Local scouts earn Girl Scout Gold Award in 2013On My Honor awards ceremony scheduled for Dec. 1
Girl Scouts of the Chesapeake Bay Council congratulates 20 teen Girl Scouts for earning the Girl Scout Gold Award. By earning the award, they have become community leaders. Their accomplishments reflect leadership and citizenship skills that set them apart. Only about 5 percent of Girl Scouts achieve this designation.
"Earning the Girl Scout Gold Award designation is truly a remarkable achievement, and these young women exemplify leadership in all its forms," said Anne T. Hogan, chief executive officer of Girl Scouts of the Chesapeake Bay. "They saw a need in their communities and around the world, and took action. Their extraordinary dedication, perseverance, and leadership are making the world a better place."
These young ladies will be recognized at 2 p.m., Sunday, Dec. 1, at the On My Honor: A Celebration of Achievement event at Smyrna High School.
The keynote speaker will be Ashley Bosché, an attorney at Cockey, Brennan & Maloney, P.C. in Salisbury, Md. She is president of the Lower Eastern Shore Women’s Bar Association, a member of Wicomico County Bar Association and Maryland Employment Lawyers Association, and vice chair of the Delmarva Zoological Society. Bosché is a member of the Girl Scouts of the Chesapeake Bay Lower Shore Advisory Council and co-chair for the Lower Shore Women of Distinction. This year, Bosché, on behalf of the Lower Eastern Shore Women’s Bar Association, partnered with Girl Scouts for an event called Law Day, which taught girls about equality.

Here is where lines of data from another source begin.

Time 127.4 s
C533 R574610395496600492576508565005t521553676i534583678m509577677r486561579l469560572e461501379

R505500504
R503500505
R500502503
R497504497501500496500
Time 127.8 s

Also recognized will be Girl Scouts achieving the Girl Scout Silver and Bronze awards, graduating high school seniors, and 10- and 13-year Girl Scouts. About 1,000 guests, including the girls honored, are expected to attend.

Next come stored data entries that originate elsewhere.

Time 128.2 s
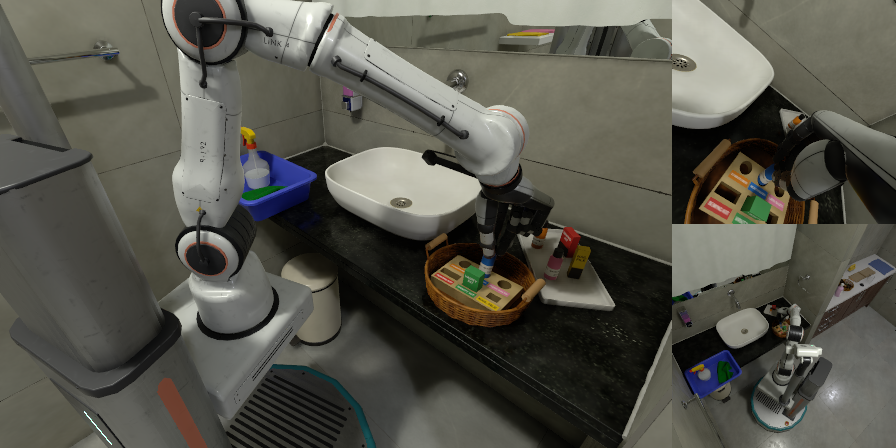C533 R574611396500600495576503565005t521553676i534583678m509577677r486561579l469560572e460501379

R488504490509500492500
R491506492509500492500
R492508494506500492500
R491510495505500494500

Among the honorees is Kara Carmean of Georgetown. Carmean worked with Canine Cabin, a local grooming, boarding and training business, and Safe Haven Animal Sanctuary to create Homes for Homeless Hounds, an event to educate the public on how to care for dogs and encourage adoptions.
Blake Fritz of Georgetown is also a recipient. Fritz’s project Recycle Your Run-off, Build a Rain Garden, worked with DNREC to build a rain garden at her church, making the area more beautiful, attracting birds and butterflies, and benefiting the community because the collected water is filtered naturally by the soil and plants. The rain garden recharges groundwater supplies and protects streams from flooding as well as enhancing pollution control.
The Gold Award represents the highest achievement in Girl Scouting; it recognizes girls in grades nine through 12 who demonstrate extraordinary leadership through sustainable and measurable Take Action projects. Since 1916, girls have successfully answered the call to go gold, an act that indelibly marks them as accomplished members of their communities and the world. Some universities and colleges offer scholarships unique to Gold Award recipients, and girls who enlist in the U.S. armed forces may receive advanced rank in recognition of their achievements.